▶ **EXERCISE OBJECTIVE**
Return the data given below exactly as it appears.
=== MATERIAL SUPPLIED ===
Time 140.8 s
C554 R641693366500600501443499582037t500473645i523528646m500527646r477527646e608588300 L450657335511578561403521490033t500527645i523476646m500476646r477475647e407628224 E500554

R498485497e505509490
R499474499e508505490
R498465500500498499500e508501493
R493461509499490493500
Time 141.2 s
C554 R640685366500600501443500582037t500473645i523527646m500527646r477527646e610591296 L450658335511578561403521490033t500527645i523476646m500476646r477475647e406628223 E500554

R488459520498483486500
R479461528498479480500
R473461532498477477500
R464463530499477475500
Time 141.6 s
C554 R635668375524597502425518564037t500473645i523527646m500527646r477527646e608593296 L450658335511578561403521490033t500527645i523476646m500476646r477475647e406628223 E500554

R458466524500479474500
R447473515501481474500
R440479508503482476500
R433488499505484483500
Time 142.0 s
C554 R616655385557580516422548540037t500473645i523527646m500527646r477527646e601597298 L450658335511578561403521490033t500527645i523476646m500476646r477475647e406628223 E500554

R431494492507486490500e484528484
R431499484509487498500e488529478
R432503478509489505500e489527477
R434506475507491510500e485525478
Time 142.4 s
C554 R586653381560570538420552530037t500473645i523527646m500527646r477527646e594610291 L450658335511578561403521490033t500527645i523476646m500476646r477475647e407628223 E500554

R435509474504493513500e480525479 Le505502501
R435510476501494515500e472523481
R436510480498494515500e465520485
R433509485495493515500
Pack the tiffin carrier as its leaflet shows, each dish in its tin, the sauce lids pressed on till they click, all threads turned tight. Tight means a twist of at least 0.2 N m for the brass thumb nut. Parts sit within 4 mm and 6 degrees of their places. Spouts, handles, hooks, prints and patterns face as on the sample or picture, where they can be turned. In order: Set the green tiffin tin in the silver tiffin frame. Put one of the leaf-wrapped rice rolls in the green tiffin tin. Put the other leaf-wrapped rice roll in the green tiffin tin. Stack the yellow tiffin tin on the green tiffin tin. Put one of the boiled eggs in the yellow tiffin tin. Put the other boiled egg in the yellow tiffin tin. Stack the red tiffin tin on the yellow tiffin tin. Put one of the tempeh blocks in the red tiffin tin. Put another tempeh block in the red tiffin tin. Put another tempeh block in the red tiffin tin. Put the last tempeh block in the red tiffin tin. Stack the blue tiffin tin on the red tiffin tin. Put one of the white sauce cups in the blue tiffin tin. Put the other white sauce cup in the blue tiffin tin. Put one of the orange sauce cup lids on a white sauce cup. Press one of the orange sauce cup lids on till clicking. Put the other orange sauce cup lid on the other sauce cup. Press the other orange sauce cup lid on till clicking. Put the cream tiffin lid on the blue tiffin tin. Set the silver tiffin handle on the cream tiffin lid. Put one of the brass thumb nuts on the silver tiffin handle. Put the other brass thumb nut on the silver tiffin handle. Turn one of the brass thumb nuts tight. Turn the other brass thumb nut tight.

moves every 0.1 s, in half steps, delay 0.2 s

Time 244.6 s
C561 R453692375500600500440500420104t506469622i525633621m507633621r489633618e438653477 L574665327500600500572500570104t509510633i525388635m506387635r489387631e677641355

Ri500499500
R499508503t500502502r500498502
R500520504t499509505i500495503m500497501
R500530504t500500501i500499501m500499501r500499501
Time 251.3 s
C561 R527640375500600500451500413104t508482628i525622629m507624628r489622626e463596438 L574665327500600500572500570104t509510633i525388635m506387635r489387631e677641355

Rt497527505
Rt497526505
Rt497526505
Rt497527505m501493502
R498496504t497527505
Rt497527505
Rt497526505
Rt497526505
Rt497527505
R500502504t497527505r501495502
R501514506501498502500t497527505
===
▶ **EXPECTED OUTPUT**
Time 140.8 s
C554 R641693366500600501443499582037t500473645i523528646m500527646r477527646e608588300 L450657335511578561403521490033t500527645i523476646m500476646r477475647e407628224 E500554

R498485497e505509490
R499474499e508505490
R498465500500498499500e508501493
R493461509499490493500
Time 141.2 s
C554 R640685366500600501443500582037t500473645i523527646m500527646r477527646e610591296 L450658335511578561403521490033t500527645i523476646m500476646r477475647e406628223 E500554

R488459520498483486500
R479461528498479480500
R473461532498477477500
R464463530499477475500
Time 141.6 s
C554 R635668375524597502425518564037t500473645i523527646m500527646r477527646e608593296 L450658335511578561403521490033t500527645i523476646m500476646r477475647e406628223 E500554

R458466524500479474500
R447473515501481474500
R440479508503482476500
R433488499505484483500
Time 142.0 s
C554 R616655385557580516422548540037t500473645i523527646m500527646r477527646e601597298 L450658335511578561403521490033t500527645i523476646m500476646r477475647e406628223 E500554

R431494492507486490500e484528484
R431499484509487498500e488529478
R432503478509489505500e489527477
R434506475507491510500e485525478
Time 142.4 s
C554 R586653381560570538420552530037t500473645i523527646m500527646r477527646e594610291 L450658335511578561403521490033t500527645i523476646m500476646r477475647e407628223 E500554

R435509474504493513500e480525479 Le505502501
R435510476501494515500e472523481
R436510480498494515500e465520485
R433509485495493515500
Pack the tiffin carrier as its leaflet shows, each dish in its tin, the sauce lids pressed on till they click, all threads turned tight. Tight means a twist of at least 0.2 N m for the brass thumb nut. Parts sit within 4 mm and 6 degrees of their places. Spouts, handles, hooks, prints and patterns face as on the sample or picture, where they can be turned. In order: Set the green tiffin tin in the silver tiffin frame. Put one of the leaf-wrapped rice rolls in the green tiffin tin. Put the other leaf-wrapped rice roll in the green tiffin tin. Stack the yellow tiffin tin on the green tiffin tin. Put one of the boiled eggs in the yellow tiffin tin. Put the other boiled egg in the yellow tiffin tin. Stack the red tiffin tin on the yellow tiffin tin. Put one of the tempeh blocks in the red tiffin tin. Put another tempeh block in the red tiffin tin. Put another tempeh block in the red tiffin tin. Put the last tempeh block in the red tiffin tin. Stack the blue tiffin tin on the red tiffin tin. Put one of the white sauce cups in the blue tiffin tin. Put the other white sauce cup in the blue tiffin tin. Put one of the orange sauce cup lids on a white sauce cup. Press one of the orange sauce cup lids on till clicking. Put the other orange sauce cup lid on the other sauce cup. Press the other orange sauce cup lid on till clicking. Put the cream tiffin lid on the blue tiffin tin. Set the silver tiffin handle on the cream tiffin lid. Put one of the brass thumb nuts on the silver tiffin handle. Put the other brass thumb nut on the silver tiffin handle. Turn one of the brass thumb nuts tight. Turn the other brass thumb nut tight.

moves every 0.1 s, in half steps, delay 0.2 s

Time 244.6 s
C561 R453692375500600500440500420104t506469622i525633621m507633621r489633618e438653477 L574665327500600500572500570104t509510633i525388635m506387635r489387631e677641355

Ri500499500
R499508503t500502502r500498502
R500520504t499509505i500495503m500497501
R500530504t500500501i500499501m500499501r500499501
Time 251.3 s
C561 R527640375500600500451500413104t508482628i525622629m507624628r489622626e463596438 L574665327500600500572500570104t509510633i525388635m506387635r489387631e677641355

Rt497527505
Rt497526505
Rt497526505
Rt497527505m501493502
R498496504t497527505
Rt497527505
Rt497526505
Rt497526505
Rt497527505
R500502504t497527505r501495502
R501514506501498502500t497527505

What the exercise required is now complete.